— Я могу быть и острым, — приглушённо говорит Зинегин, резким движением сокращает расстояние между нами, хватает меня и прижимает к стене.

Кажется, однажды такая близость не закончилась ничем хорошим.

Я не хочу снова целоваться с ним.

Прикосновения этого мужчины омерзительны мне.

Я ненавижу его и не хочу проводить с ним время.

— Дети не товар, пойми ты, наконец. Мне не нужны никакие деньги мира без них. Я люблю своих детей, живу ими, и я не отдам тебе ни одного ребёнка. Если хочешь проявить себя заботливым и любящим папочкой, хоть и отправлял меня на аборт, когда сообщила о своей беременности, так попробуй сделать это иначе. Просто помогай детям. Я не против вашего общения, если ты сменишь тактику.

Зинегин хмыкает, после чего начинает ржать в голос, как возбуждённый конь, которого ужалила в одно место муха.

— Ты серьезно? Думаешь, я соглашусь на твоё предложение?

— Если хочешь стать отцом, тебе придется сделать это, — отворачиваюсь, потому что мне противно смотреть ему в глаза.

Бывший склоняется и шепчет мне на ухо, обжигая кожу своим горячим дыханием:

— Ты хочешь повоевать, Полина? На самом деле думаешь, что у тебя хватит на это сил?

— А ты уверен, что выйдешь победителем? — спрашиваю с вызовом и всё же вынужденно смотрю на него.

Наши взгляды скрещиваются, а губы находятся в паре сантиметров. Одно неловкое движение, и мы снова поцелуемся, чего я не хочу допустить. Не должна. Я оставила Олега в прошлом и не смогу простить его за тот ад, что он устроил мне в настоящем… Или?.. Я могу сделать вид, что готова пойти на всё, что могу даже простить его, чтобы бывший потерял бдительность, и мы с детьми смогли сбежать от него.

— Что скажешь, Зинегин? — спрашиваю приглушённым голосом, ставя из себя соблазнительницу, коей никогда не была.

Чувствую, как сильно колотится сердце мужчины и понимаю, что я на верном пути. Я симпатична ему как женщина, пусть мы и развелись. Об этом говорит всё тело мужчины, все его части, которые могут не просто говорить, а кричать о симпатии к женщине.

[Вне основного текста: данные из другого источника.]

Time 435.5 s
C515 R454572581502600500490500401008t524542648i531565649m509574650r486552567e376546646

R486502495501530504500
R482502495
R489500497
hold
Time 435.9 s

Прикусываю нижнюю губу, улыбаюсь и двигаю бровями, заигрывая с бывшим мужем, которого убила бы без капли сожаления.

18. Глава 17. Он

Шоколад в ее глазах топится, становится тягучей карамелью…Он затягивает меня в свой омут, как муху в мед, и нет никакой силы противостоять ей…Все внутри плавится, тянется, изгибается. Я точно знаю, что сделать, чтобы доставить ей удовольствие, отчего-то точно знаю, на какие точки нужно нажать, лизнуть, прикусить, чтобы она стонала от удовольствия, и точно знаю, что это и мне доставит невыразимое блаженство. Ибо нет ничего лучшего, чем видеть настоящую отдачу.

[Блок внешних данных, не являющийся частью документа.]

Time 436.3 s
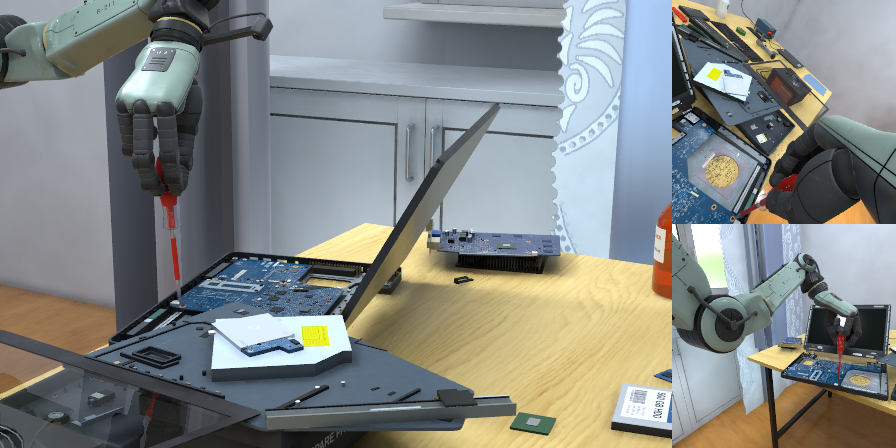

Я провожу носом по ее шее и ощущаю, как дрожит жилка под ухом и ощущаю, как ее тело начинает звенеть в предвкушении…

И мне самому остается сделать только одно: дотронуться. Прижать. Сдавить. Погладить.

Полина прикрывает глаза и томно произносит еле слышно:

— Олееег…

И от этого имени меня будто окатывает колодезной водой с головы до пят. Чувствую такое омерзительное чувство, как будто бы меня уличили в воровстве и осмеяли прилюдно.

“Олееег”. Лучшего противовозбудителя и не придумаешь.

Отшатываюсь от девчонки в сторону и замечаю, как в ее глаза мелькает неудовольствие. Она недовольна! Она! Не довольна! А я?!

— Моей лучшей помощью детям станет то, что я заберу их у тебя. От матери, которая не может позаботиться даже о простых вещах, — говорю сипло и кратко.

Глаза Полины наполняются болью, но она сразу же сменяется яростью.

— Я! Только я могу быть лучшей матерью для них! Иного быть не может! — пытается она докричаться до меня. Но все бесполезно. Моя цель ясна, путь четкий и прямой.